Does it make sense to refinance now if retirement is five to seven years away? We’ve been in our home 3 1/2 years and have an interest rate of 3.5 percent.

— Marty

Answered by Natalie Campisi, senior mortgage reporter: “Refinancing only makes sense if you plan on staying in the home long term and if your savings outweigh what you spend on closing costs. In your case, a 3.5 percent interest rate is very low. Although some lenders are advertising rates in the 2s, it’s important to look beyond the rate at the fees for borrowing, which is reflected in the APR. To get a sense of how much you would save based on various interest rate scenarios, you can use Bankrate’s refinance calculator.”

Q5: Should I get a VA loan or traditional mortgage?
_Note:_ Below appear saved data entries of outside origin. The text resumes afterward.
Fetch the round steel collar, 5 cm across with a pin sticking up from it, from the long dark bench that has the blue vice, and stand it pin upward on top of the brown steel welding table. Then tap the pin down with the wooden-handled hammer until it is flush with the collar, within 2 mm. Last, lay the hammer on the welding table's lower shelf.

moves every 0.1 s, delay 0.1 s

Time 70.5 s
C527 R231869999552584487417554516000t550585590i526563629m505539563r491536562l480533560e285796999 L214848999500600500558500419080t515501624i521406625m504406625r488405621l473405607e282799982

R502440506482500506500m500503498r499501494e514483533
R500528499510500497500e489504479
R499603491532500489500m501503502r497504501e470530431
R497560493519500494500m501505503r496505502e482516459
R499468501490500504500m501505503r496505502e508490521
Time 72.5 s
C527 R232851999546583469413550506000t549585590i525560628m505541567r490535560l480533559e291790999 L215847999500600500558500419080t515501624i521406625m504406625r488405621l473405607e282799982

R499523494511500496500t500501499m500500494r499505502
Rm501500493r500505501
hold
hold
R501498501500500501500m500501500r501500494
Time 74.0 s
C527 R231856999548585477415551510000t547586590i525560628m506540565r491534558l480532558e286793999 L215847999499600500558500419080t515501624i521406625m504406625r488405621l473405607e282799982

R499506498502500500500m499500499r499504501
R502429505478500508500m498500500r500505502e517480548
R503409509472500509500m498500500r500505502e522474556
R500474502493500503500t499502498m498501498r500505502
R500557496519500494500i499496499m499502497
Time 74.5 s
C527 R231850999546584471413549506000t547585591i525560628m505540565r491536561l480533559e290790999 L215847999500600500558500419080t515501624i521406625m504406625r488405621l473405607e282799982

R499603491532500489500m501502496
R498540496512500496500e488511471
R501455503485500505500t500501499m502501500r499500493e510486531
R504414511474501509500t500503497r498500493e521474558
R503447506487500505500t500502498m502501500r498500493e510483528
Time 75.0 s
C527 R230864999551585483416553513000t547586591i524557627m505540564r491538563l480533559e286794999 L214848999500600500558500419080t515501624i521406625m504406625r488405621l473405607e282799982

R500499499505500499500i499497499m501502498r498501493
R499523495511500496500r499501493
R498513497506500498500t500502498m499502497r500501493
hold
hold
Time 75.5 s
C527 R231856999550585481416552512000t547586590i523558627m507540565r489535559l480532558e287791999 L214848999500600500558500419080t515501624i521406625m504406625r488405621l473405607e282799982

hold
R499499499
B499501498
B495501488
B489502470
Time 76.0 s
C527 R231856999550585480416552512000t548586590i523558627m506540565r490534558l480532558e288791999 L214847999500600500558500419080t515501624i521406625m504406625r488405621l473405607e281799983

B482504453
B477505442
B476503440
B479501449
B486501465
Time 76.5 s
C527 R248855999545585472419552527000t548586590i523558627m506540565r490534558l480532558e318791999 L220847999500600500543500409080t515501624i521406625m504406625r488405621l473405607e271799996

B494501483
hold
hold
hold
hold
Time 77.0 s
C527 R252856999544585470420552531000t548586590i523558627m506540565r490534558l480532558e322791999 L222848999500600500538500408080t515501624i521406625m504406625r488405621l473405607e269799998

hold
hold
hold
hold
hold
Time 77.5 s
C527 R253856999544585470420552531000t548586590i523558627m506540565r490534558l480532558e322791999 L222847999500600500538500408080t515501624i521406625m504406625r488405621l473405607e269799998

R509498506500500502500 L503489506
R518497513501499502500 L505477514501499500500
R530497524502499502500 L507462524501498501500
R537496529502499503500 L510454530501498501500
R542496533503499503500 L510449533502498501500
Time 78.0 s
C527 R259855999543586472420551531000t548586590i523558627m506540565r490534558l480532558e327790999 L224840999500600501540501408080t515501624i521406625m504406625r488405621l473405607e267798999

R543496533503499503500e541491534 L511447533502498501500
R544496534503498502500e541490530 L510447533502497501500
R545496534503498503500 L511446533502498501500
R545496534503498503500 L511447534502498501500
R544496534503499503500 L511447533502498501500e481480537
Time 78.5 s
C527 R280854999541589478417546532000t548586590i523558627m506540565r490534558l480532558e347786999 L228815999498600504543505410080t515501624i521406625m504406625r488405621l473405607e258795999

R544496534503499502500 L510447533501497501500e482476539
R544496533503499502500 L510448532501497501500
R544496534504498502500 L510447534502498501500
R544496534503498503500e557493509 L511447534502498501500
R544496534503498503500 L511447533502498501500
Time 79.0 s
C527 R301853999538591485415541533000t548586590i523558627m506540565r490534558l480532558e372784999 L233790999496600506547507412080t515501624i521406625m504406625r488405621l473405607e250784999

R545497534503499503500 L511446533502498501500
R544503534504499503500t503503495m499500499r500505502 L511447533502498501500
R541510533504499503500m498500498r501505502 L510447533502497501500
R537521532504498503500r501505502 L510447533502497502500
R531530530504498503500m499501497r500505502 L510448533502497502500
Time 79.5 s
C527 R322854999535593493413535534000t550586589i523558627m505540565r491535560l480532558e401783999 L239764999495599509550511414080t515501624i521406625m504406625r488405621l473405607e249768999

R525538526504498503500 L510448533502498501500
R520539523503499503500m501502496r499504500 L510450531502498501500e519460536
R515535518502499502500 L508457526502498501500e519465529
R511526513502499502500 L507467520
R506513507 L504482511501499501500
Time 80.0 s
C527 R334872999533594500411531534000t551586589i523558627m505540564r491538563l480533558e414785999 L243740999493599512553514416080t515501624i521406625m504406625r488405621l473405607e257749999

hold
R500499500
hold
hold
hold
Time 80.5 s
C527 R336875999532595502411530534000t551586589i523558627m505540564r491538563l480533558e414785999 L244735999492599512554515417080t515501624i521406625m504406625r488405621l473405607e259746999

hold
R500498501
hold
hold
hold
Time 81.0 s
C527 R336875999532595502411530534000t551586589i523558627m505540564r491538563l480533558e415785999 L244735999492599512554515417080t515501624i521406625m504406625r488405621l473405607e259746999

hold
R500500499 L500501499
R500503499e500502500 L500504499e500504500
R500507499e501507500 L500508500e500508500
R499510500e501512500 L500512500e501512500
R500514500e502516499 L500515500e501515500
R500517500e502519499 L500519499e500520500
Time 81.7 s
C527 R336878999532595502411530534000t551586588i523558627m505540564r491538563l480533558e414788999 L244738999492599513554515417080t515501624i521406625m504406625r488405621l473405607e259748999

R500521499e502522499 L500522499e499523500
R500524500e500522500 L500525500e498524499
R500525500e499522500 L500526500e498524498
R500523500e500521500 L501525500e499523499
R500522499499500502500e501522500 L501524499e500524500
Would buying a home be better through VA loan or traditional?

— Liz F.

Answered by Natalie Campisi, senior mortgage reporter: “There are many benefits of going with a VA loan. There are no down payment or private mortgage insurance (PMI) requirements, and borrower qualifications are looser than with conventional mortgages.

However, VA loans do require a funding fee (which can be rolled into the cost of the loan). I would recommend talking to your real estate agent about any hurdles a VA loan might pose. If all things are equal, shop around and go with the loan that has the lowest interest rate and APR (costs associated with the loan).”